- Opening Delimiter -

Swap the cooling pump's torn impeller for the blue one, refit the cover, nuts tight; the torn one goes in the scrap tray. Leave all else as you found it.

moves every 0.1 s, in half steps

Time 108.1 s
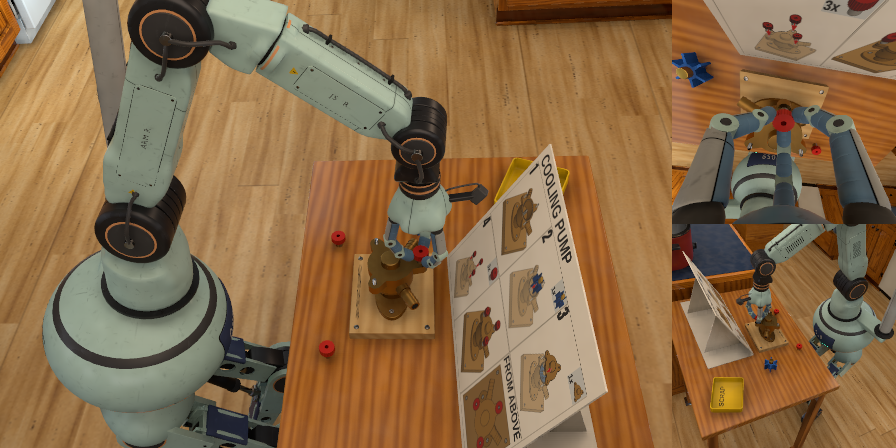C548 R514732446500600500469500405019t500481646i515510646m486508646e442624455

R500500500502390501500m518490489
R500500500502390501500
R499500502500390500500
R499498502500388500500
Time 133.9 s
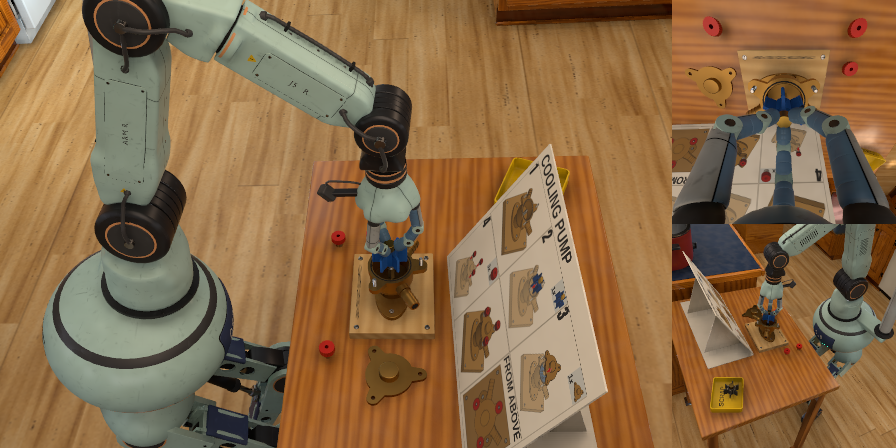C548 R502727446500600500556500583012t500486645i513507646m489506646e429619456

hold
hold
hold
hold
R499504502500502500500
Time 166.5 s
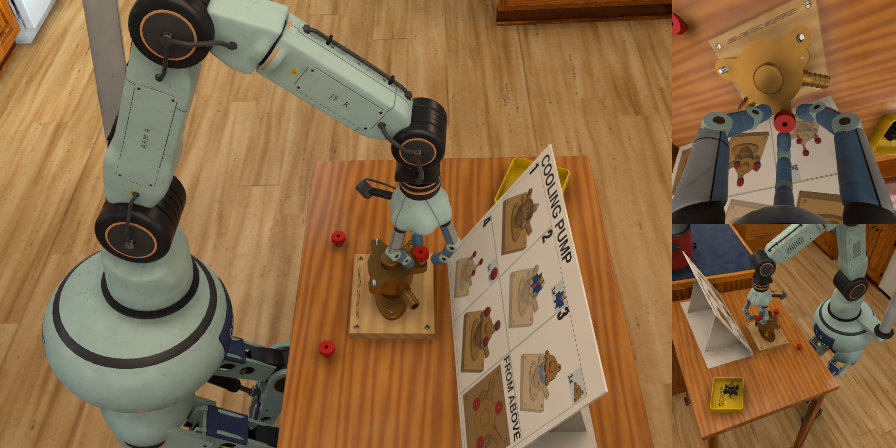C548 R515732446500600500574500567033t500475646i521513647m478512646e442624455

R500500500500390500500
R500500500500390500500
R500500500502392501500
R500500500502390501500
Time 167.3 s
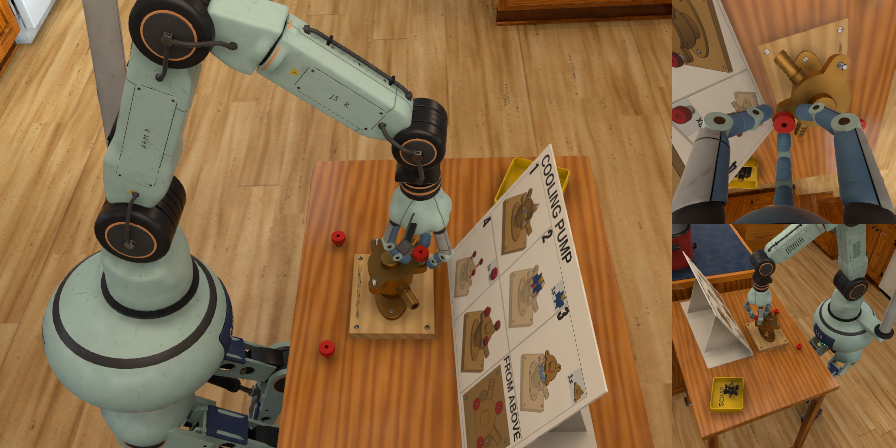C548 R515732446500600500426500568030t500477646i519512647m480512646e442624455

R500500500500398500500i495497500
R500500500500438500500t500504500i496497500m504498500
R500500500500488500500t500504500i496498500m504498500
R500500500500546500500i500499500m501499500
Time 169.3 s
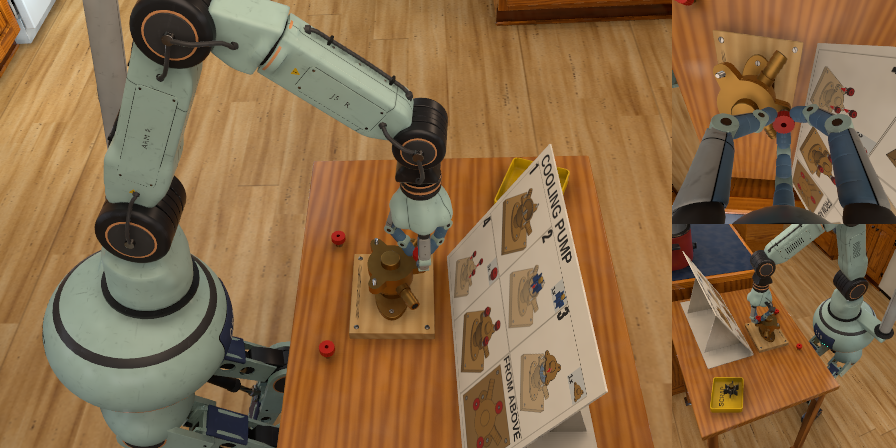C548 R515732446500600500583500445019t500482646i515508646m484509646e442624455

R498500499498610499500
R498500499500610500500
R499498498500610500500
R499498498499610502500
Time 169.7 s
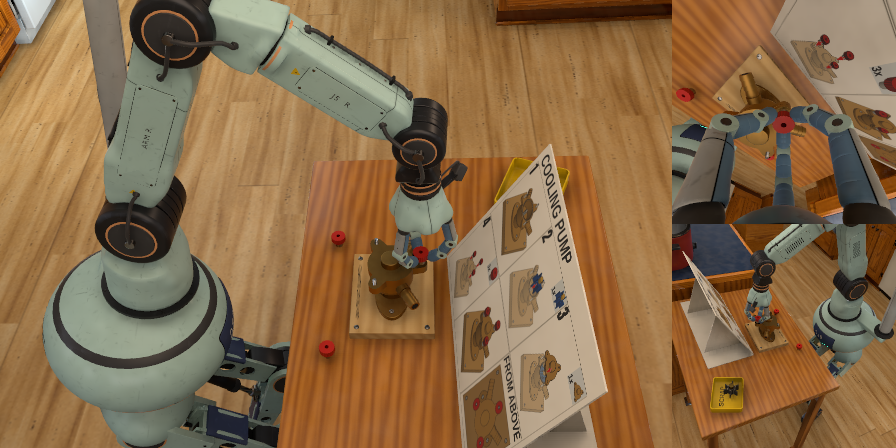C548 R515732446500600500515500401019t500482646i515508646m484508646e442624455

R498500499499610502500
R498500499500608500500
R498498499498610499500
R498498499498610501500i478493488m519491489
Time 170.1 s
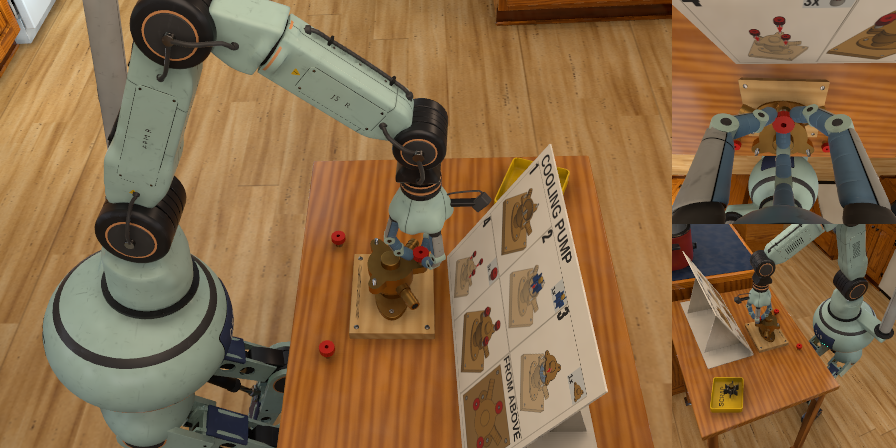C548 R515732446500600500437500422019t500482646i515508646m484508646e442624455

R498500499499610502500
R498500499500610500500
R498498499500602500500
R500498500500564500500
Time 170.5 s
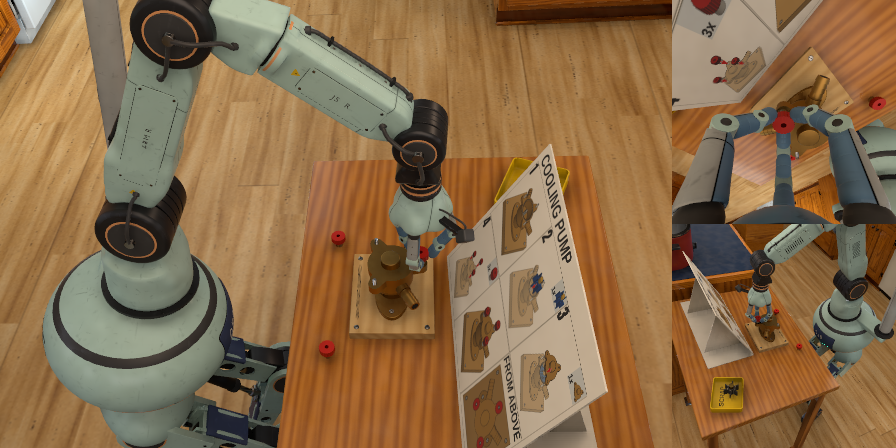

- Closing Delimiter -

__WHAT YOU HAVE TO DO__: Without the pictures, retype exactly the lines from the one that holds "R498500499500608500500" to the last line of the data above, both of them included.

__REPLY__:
R498500499500608500500
R498498499498610499500
R498498499498610501500i478493488m519491489
Time 170.1 s
C548 R515732446500600500437500422019t500482646i515508646m484508646e442624455

R498500499499610502500
R498500499500610500500
R498498499500602500500
R500498500500564500500
Time 170.5 s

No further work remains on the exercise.